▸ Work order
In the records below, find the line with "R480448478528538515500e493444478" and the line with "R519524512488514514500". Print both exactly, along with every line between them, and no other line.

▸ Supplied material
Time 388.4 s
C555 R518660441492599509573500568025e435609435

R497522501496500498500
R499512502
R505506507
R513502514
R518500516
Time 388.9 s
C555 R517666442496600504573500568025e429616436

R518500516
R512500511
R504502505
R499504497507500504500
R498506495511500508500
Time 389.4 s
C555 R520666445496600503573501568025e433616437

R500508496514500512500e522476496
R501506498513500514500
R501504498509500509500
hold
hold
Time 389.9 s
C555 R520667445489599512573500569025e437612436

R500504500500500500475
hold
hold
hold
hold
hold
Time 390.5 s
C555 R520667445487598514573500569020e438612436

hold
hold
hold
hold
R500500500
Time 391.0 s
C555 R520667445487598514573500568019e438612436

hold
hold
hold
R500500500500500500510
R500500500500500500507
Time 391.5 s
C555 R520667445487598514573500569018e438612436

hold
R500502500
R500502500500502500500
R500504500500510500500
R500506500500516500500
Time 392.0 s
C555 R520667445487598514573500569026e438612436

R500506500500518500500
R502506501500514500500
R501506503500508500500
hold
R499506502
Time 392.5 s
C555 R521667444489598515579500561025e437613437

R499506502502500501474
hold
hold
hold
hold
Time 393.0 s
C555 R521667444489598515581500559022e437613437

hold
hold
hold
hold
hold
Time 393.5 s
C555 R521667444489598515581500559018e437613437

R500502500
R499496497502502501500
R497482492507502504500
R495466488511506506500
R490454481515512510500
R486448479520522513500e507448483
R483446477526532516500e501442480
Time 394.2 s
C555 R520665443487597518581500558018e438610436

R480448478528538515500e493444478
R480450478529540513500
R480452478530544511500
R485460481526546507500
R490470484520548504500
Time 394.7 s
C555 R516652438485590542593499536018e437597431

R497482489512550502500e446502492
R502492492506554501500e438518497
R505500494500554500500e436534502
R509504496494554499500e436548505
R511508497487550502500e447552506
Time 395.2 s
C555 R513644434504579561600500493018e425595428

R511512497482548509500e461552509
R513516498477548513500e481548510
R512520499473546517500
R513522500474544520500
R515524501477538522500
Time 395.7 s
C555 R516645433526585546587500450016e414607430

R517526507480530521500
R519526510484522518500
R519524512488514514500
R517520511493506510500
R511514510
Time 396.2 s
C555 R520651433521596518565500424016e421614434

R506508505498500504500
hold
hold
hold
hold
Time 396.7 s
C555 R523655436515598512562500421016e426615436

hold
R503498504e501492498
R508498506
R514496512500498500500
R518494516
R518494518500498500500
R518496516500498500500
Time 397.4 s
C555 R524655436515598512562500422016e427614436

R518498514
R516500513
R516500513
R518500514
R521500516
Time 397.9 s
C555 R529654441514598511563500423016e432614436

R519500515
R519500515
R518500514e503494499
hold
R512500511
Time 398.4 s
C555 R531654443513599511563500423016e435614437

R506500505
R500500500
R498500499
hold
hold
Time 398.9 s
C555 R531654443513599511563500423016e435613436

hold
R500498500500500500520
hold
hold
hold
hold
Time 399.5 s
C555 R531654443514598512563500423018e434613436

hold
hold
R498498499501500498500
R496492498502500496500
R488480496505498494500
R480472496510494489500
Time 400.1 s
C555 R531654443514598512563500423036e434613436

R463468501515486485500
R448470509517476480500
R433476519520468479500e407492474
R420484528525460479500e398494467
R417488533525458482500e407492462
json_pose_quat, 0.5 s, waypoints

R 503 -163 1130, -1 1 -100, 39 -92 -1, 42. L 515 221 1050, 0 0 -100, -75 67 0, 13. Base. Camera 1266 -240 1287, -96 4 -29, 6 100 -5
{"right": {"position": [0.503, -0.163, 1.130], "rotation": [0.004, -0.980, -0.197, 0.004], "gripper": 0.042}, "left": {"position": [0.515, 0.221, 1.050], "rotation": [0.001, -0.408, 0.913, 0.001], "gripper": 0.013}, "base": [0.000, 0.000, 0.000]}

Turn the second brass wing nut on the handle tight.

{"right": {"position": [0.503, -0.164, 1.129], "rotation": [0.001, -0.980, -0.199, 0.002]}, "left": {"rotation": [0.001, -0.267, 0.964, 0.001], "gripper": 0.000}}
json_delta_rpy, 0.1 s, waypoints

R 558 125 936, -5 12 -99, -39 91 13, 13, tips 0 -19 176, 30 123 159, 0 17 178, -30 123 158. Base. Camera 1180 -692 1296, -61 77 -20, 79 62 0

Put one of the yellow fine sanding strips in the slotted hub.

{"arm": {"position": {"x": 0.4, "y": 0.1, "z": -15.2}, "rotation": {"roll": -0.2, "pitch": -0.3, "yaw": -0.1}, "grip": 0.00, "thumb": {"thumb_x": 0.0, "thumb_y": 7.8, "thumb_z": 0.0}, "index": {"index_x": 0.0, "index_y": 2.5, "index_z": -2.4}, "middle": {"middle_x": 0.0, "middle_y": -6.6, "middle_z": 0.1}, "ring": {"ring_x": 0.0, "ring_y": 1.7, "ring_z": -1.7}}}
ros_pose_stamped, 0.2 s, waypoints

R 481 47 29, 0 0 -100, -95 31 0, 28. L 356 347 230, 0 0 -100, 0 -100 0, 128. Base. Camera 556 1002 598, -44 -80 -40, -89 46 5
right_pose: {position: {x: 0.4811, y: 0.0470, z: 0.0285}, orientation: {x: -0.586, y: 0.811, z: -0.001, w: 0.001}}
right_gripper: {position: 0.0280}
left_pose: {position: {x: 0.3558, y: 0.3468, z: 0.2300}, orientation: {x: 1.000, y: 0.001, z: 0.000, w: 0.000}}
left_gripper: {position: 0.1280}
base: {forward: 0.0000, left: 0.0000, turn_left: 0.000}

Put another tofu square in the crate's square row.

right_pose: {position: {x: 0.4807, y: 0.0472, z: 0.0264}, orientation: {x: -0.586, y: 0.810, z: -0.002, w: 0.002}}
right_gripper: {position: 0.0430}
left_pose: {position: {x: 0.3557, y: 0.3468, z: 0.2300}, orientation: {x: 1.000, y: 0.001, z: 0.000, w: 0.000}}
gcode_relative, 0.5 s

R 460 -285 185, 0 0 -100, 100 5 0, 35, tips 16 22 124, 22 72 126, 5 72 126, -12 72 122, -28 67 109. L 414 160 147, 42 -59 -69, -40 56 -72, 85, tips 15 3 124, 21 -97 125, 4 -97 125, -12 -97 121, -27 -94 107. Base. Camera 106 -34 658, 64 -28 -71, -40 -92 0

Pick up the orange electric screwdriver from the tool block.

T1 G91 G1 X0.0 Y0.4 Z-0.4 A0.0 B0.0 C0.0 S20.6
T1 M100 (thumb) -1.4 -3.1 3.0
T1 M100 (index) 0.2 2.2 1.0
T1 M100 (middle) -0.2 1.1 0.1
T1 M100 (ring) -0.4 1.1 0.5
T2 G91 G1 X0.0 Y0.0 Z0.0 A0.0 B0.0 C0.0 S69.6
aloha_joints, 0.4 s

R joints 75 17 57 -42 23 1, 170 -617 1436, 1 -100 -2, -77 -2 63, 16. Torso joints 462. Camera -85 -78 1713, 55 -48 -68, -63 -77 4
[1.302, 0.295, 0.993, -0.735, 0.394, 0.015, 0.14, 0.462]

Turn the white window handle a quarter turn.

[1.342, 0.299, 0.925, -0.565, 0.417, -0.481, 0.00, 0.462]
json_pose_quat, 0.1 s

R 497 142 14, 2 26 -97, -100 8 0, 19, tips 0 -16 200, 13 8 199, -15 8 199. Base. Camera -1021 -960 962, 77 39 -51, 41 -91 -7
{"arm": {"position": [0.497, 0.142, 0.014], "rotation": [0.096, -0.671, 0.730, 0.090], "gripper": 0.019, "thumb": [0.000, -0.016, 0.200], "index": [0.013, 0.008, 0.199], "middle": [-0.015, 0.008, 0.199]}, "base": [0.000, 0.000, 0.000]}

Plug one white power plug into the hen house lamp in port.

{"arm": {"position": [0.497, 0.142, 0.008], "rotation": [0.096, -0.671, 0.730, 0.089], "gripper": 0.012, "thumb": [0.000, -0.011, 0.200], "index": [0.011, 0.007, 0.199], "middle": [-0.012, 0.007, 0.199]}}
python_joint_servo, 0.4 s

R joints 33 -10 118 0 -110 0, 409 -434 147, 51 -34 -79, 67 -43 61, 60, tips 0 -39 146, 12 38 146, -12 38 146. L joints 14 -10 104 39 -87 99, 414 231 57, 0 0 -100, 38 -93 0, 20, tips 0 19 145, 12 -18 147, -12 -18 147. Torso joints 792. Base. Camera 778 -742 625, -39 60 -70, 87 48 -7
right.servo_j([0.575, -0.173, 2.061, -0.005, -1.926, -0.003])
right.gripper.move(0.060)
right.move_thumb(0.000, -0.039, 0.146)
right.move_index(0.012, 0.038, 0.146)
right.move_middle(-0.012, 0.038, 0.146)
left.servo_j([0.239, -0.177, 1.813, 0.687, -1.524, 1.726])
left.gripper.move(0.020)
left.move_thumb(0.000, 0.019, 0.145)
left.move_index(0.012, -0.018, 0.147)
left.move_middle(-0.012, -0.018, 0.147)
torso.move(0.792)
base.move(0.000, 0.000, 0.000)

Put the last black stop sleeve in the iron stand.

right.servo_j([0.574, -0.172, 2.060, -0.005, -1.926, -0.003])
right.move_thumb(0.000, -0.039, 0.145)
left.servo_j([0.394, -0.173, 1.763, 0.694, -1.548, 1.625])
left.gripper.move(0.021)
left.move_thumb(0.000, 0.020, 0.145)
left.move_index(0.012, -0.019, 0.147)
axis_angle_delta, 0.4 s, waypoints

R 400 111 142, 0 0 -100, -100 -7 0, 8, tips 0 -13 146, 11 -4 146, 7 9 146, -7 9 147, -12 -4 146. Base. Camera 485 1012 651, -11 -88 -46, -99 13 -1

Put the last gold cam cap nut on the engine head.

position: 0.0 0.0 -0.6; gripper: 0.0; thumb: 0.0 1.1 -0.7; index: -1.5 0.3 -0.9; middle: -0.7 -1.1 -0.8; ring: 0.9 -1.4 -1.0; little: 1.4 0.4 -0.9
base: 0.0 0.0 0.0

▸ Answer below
R480448478528538515500e493444478
R480450478529540513500
R480452478530544511500
R485460481526546507500
R490470484520548504500
Time 394.7 s
C555 R516652438485590542593499536018e437597431

R497482489512550502500e446502492
R502492492506554501500e438518497
R505500494500554500500e436534502
R509504496494554499500e436548505
R511508497487550502500e447552506
Time 395.2 s
C555 R513644434504579561600500493018e425595428

R511512497482548509500e461552509
R513516498477548513500e481548510
R512520499473546517500
R513522500474544520500
R515524501477538522500
Time 395.7 s
C555 R516645433526585546587500450016e414607430

R517526507480530521500
R519526510484522518500
R519524512488514514500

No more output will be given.